Hessen, André (1745 - 1805)

Belt Jewel

Temporarily away,

Date : Entre 1775 et 1800
Size : H. 24 cm x l. 4.1 cm x D. 3.6 cm x P. 2 cm x P. 97.7 g
Inventory number : J657
Signature : Mouvement signé : "Hessen à Paris"
Numéro : Mouvement numéroté : "630"
Numéro de délivrance du legs : A l'encre rouge : "H. 272"

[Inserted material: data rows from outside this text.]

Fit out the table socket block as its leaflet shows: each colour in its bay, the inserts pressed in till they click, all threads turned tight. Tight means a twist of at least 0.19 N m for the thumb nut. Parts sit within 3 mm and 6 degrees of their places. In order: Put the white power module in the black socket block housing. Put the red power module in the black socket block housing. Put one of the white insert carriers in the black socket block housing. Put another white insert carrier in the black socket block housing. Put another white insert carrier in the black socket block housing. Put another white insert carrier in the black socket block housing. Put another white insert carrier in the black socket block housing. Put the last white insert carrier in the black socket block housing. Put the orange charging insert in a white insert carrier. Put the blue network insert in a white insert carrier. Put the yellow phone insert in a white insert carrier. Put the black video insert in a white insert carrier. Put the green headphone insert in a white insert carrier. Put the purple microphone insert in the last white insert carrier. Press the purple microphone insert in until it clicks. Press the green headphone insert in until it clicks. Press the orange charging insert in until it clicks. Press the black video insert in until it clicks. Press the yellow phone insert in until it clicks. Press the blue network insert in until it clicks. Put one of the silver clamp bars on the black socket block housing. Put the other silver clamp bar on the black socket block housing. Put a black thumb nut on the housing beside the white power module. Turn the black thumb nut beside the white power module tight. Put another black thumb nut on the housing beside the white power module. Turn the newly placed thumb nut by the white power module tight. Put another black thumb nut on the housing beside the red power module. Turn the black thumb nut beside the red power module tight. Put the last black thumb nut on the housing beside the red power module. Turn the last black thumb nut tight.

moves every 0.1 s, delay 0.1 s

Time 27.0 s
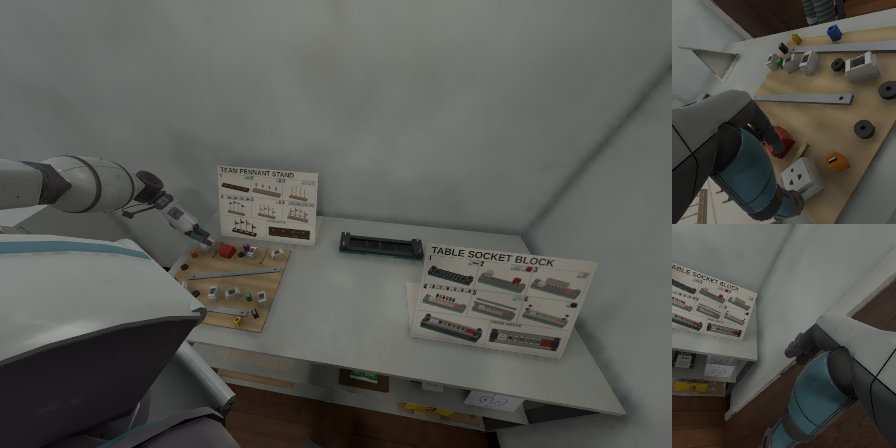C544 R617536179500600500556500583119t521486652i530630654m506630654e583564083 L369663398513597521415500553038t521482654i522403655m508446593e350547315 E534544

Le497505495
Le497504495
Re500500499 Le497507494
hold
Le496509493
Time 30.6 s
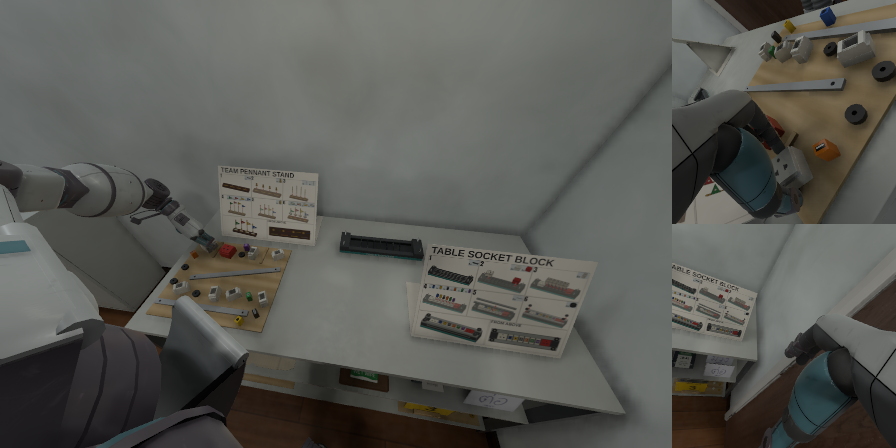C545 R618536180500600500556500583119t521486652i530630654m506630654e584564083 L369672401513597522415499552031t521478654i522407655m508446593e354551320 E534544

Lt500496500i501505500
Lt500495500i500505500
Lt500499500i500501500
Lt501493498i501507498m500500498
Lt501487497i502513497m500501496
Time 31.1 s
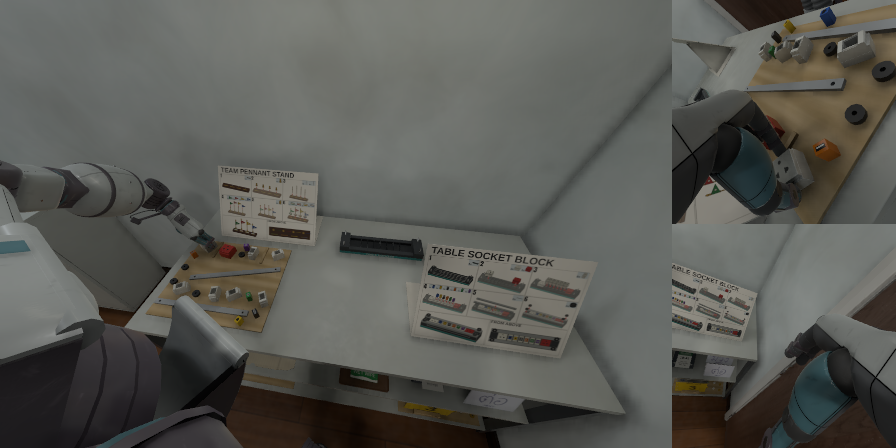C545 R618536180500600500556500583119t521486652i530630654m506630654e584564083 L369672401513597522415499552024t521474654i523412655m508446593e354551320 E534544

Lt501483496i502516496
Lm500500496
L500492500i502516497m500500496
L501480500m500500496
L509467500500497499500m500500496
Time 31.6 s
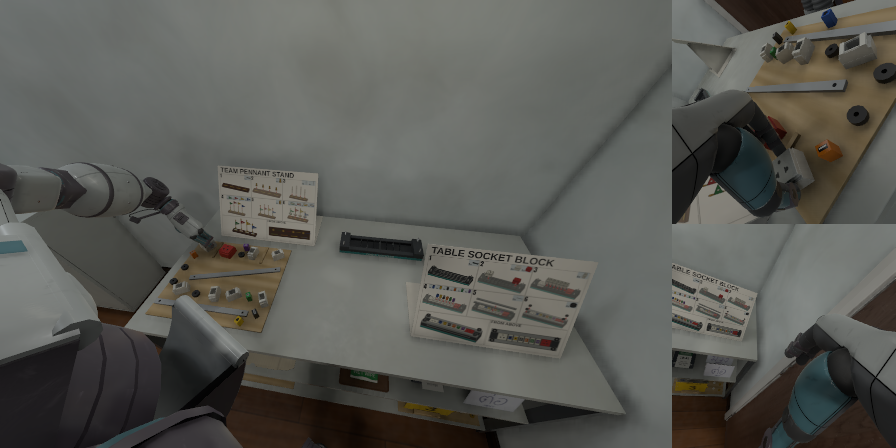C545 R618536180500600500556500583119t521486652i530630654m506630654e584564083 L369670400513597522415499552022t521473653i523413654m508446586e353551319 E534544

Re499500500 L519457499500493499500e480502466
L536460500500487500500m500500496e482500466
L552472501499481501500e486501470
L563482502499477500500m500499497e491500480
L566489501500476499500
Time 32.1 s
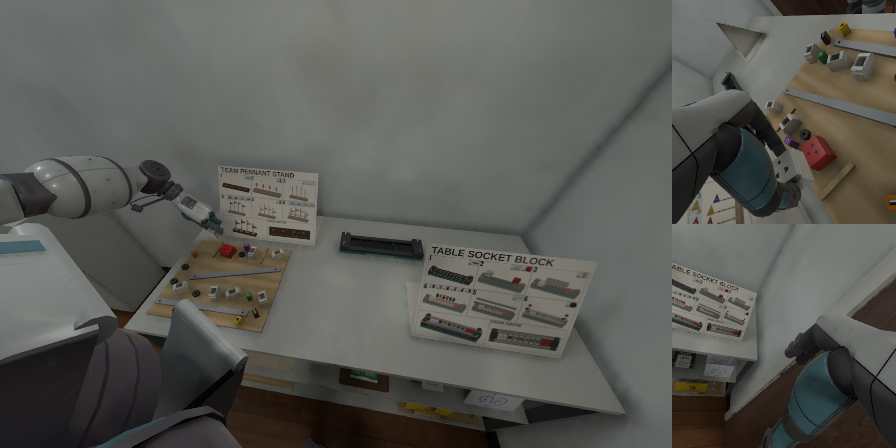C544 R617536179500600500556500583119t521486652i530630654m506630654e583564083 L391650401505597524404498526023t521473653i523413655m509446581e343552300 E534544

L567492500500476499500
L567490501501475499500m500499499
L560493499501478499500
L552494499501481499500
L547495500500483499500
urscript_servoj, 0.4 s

The chatelaine, a fashionable 18th century belt jewel, consisted of a clasp concealed behind a decorative plate and chains with charms or functional objects, keys, watches or even sewing instruments attached to their ends. These particularly precious, sophisticated objects were signs of sumptuous elegance, reflecting the owner’s social position. They completed an outfit, were the subject of a conversation and led to appropriate gestures (opening one’s snuffbox or taking one’s box out of one’s pocket ...), which were examples of the many types of behaviour and dress codes that reflected a person’s refinement and status. This genuinely portable everyday accessory appears above all in women's finery, although there is also evidence of its use by men. The example in the Cognacq-Jay Museum is representative of the elegance of jewellery accessories in the 18th century and was created through a combination of several techniques borrowed from goldsmithing and miniature creation: translucent enamel on yellow gold, use of several golds and silver, full enamel on copper forming secondary decorations in the form of miniatures, and miniatures painted on ivory. Its movement was created by André Hessen, a Parisian watchmaker who wrote a dissertation on automatic watch movements.